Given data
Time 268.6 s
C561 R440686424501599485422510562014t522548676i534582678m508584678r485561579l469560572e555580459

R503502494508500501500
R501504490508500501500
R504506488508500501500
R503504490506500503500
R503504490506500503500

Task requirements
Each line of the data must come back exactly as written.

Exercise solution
Time 268.6 s
C561 R440686424501599485422510562014t522548676i534582678m508584678r485561579l469560572e555580459

R503502494508500501500
R501504490508500501500
R504506488508500501500
R503504490506500503500
R503504490506500503500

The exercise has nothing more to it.